I’ve been working on some project management tools recently. The idea is to manage multiple projects which follow the same pattern – the same set of tasks, but re-used.

Data-model wise, I have 3 main tables – “Task”, which represents the tasks shared between all projects, “Job” which represents one particular project-task pairing, and “Task_dependency”, which represents dependencies between tasks.

An example would be building houses – “Construct Roof” might be one task, while “Construct the roof of house number 7″ would be a job matching that task to a single project. Meanwhile, there might be an entry in “Task_dependency” stating that the task “Construct Roof” depends on the task “Build Walls”.

So I started working on some of the algorithms needed for common tasks. One of my first concerns was data integrity – using SQL alone it’s hard to impose a restraint like “no task can end up indirectly depending on itself”. The dependencies must form a Directed Acyclic Graph (DAG), with tasks as the “nodes” and dependencies as the “edges”. I decided that the best way to handle this was to have my application check any updates to the task_dependency table for loops, and the easiest way to do that was to start at the task whose dependencies are to be updated, and work backwards along the dependencies to see if we can find our way back to that task. We could work forwards instead, but I couldn’t see any benefits to either direction.

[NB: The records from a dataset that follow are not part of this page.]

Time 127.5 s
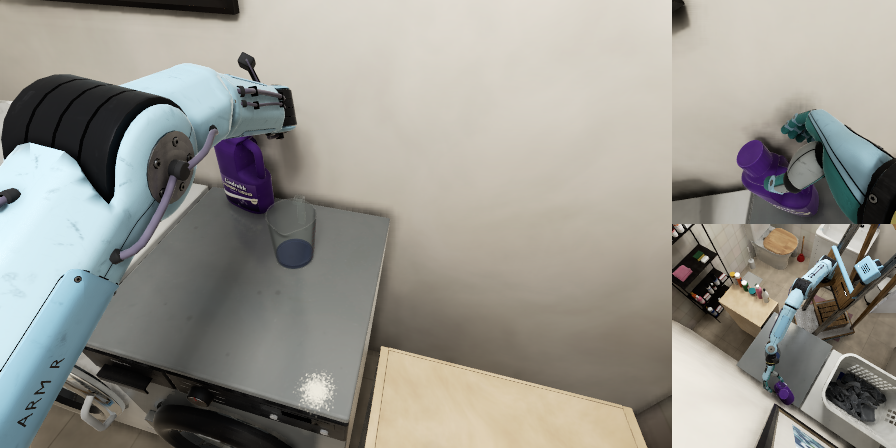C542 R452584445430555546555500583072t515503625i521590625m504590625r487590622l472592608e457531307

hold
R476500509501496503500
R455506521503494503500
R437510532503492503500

The more difficult part was writing an auto-scheduler. Given a fixed date (the start or finish date), and durations for each task, I needed to plan out a schedule that avoided any dependency conflicts. I spent a while trying to find ways to sort the tasks by dependency, and looking at SQL Common Table Expressions (CTE), and in particular the phrase “WITH RECURSIVE”, before eventually deciding that this wasn’t much help to me. The lack of support for aggregation and non-linear recursion meant that I’d end up trying to find every path from every start node to every node in the graph, and then selecting the longest one for each node. Perhaps unsurprisingly, PostgreSQL wasn’t managing to optimise that.

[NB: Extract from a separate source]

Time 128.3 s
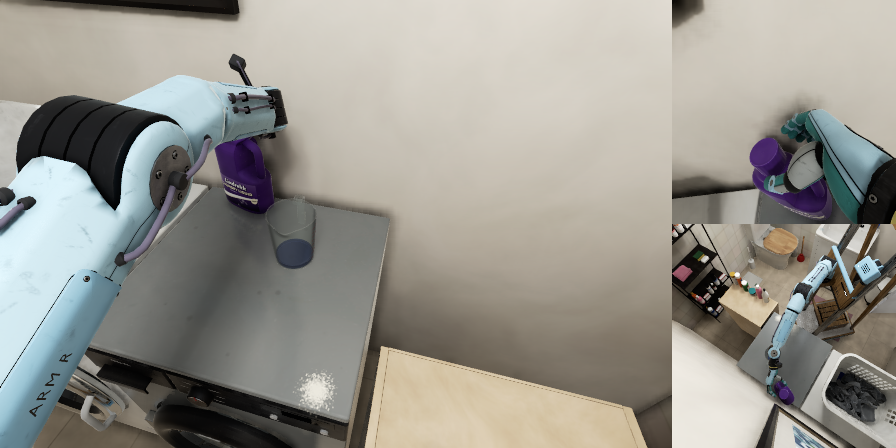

A few weeks after writing my own algorithm using TCL, I found a wikipedia article on topological sorting, which described almost exactly what I was trying to do, even though I’d never heard the phrase before. Since I was trying to find the longest path at the same time as sorting, my home-made algorithm doesn’t look exactly like either of the ones described, but in principle it’s similar to the breadth-first approach.

Once tasks are sorted topologically, working from a given date was comparatively easy. I’ve ended up working backwards from a chosen finish date (this being what the client required), and scheduling each task as late as possible without causing any conflicts. By iterating over the tasks in reverse topological order, I can ensure that each task has its start and finish date calculated before the tasks it depends on.

In addition to this, I’m sorting each task by the longest path from that task node to the finish (as far as possible while maintaining topological order), and by displaying tasks in this this order, tasks which are scheduled later tend to appear further down the screen.

If you’re working forward from a start date, scheduling each task as early as possible, I’d recommend displaying tasks in topological order first, and in order of longest path from start second.